From February 15 to March 14, 2005, the band toured the United States with The Starting Line, Days Away and JamisonParker. On April 5, 2005, the band released the acoustic EP Hope Against Hope. On April 30, 2005, the band played a reunion show with the original members, including Carrabba and Dominguez, at The Bamboozle, at which they performed The Moon Is Down in its entirety. With Bunch back on vocals, Further Seems Forever toured Europe during May and June 2005, joined by bass guitarist Thomas Rankine (formerly of As Friends Rust and Salem).

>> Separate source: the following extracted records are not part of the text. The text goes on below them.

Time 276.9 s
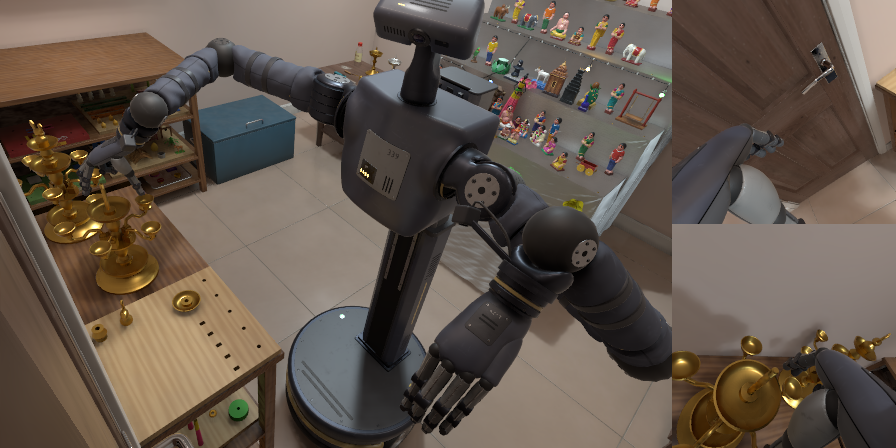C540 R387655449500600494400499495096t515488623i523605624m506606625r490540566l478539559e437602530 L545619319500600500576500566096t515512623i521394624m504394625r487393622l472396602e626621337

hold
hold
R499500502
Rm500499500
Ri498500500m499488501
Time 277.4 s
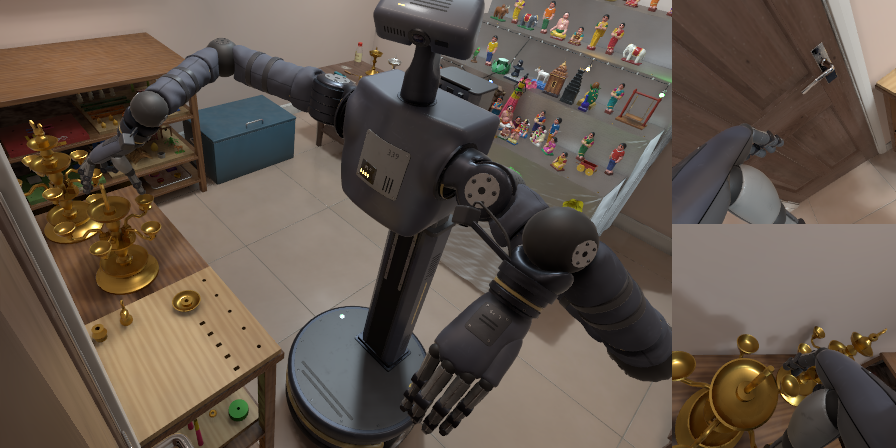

In November 2005, they announced a hiatus, which was followed by an announcement in January 2006 that their upcoming tour of the United States and Canada with Bunch would be their final performances, as the members' families and other commitments had eclipsed their interests in the band. As Neptune stated:

"As I sit here reflecting back on my time with FSF, saying to myself 'what happens when your dreams have come true already?' Well my answer is 'it probably wasn't my dream all along.' Sure maybe it was part of my calling but the truth is that making a family has been the goal ever since I can remember. My family is what I live for now and I am very glad to do so."

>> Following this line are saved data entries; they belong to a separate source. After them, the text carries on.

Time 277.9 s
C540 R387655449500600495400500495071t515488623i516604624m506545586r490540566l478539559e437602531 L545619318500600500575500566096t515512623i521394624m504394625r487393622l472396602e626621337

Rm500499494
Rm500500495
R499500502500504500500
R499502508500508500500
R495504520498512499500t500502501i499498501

Tooth & Nail released a "best of" retrospective album that April entitled Hope This Finds You Well, and the band's farewell performance occurred June 17, 2006 at The Masquerade in Atlanta, Georgia. This performance was recorded and released as a live album and DVD by 567 Records in April 2007, entitled The Final Curtain.

=== 2007–2010: Post-breakup activity ===
Following the band's breakup, Bunch and Cordoba formed Fields Forever, a duo project performing acoustic renditions of Further Seems Forever and Sense Field songs which toured across Europe. Other members went on to other projects, with Kleisath joined a group called En Masse in early 2006 and Cordoba joining Kicked Out Heel Drag in early 2007.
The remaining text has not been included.